From a network perspective, this heterogeneity results from enforcement at granular levels: the ISP Point of Presence ( PoP), provincial or city level, or even specific cell towers. Policy enforcement at the network edge varies by operator and by province.
Regional and phased disruptions allow authorities to calibrate pressure and disrupt coordination and effective communication among protesters without triggering the media shock associated with a full shutdown. This internet remains ostensibly online, rendering the network fragile and unreliable but not off.
3. The Blind Spots of Technical Charts
Why do macro-level data from Internet monitoring platforms like IODA show no nationwide flatline? Analysis of AS197207 (MCCI – Hamrah-e Aval) and AS44244 (IranCell) does not reveal a broad or significant traffic drop. However, this does not tell the full story.
Localized Tactics: Experts explain that mobile disruptions are now "tactical"—involving cell tower interference or centralized shutdowns limited to specific neighborhoods.
Measurement Limitations: Due to CGNAT (Carrier-Grade NAT) architecture, measurement tools based on IODA or Cloudflare models cannot easily detect regional throttling or jamming. In short, mobile outages affecting a single neighborhood or a few streets are invisible in aggregate nationwide datasets.
4. Impact on Circumvention Tools
Technical reports shared by circumvention tool developers with Filterwatch indicate a sophisticated escalation in anti-censorship tactics since late December.
Infrastructure Attacks: There has been a mass blocking of IP addresses and foreign servers used for tunneling. Even long-standing, stable servers have been flagged and blocked.
The "No-Ping" Phenomenon: According to user reports, during peak traffic hours (approx. 4:00 PM to 10:00 PM), VPNs may show a "connected" status but suffer such severe latency and packet loss that they effectively have "no ping."

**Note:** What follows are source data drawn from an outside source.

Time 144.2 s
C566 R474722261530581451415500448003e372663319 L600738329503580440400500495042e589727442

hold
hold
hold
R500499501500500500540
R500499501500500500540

Inconsistency: Users reported to Filterwatch that access to blocked apps is erratic. For example, at certain times, Instagram may be inaccessible while Telegram functions on the same VPN.
5. Traffic Analysis: "Traffic Reduction" vs. User Demand
Since December 31, Cloudflare data shows an approximate 35% reduction in internet traffic compared to the baseline.
Notably, this drop does not indicate a decline in user demand. During periods of protest, demand generally increases. The traffic decline is a direct result of network interference - users attempt to connect, but timeouts, resets, and severe slowdowns block successful communication.
As a result, the observed traffic decline in recent days reflects the impact of network disruption rather than a decrease in user activity.
6. Protocol-Level Interference
On Saturday, January 2, the OONI Observatory reported “protocol-level anomalies” affecting QUIC on MCI (Hamrah-e Aval) and IranCell networks. OONI noted a delay of several days in these effects appearing across operators suggesting a phased deployment.
A large portion of the modern internet relies on a communication protocol known as QUIC for sending and receiving data—whether when loading websites in a browser, sending messages within apps, or streaming video.
The Impact: Disruption of this protocol degrades the performance of modern apps and renders many VPNs (which mimic web traffic for obfuscation) unstable.
The Result: The network is technically "connected" at the IP layer, but disruption is shifted to higher layers. The user experience is: "The internet appears connected, but nothing actually loads."
Calculated Network Interference to Suppress Ongoing Protests
Taken together, these observations indicate that the prevailing strategy for digitally suppressing the ongoing protests is to reduce the internet’s effective capacity and undermine the user experience.
What has been observed since the start of the protests is not a “nationwide internet shutdown,” but a pattern of regional disruptions, severe speed degradation, complete outages in some areas or a shift to “domestic-only” connectivity, targeted blocking of VPNs, and intensified control over circumvention tools. This approach allows authorities to suppress information flows in key locations and protest areas without incurring the political cost of a full blackout.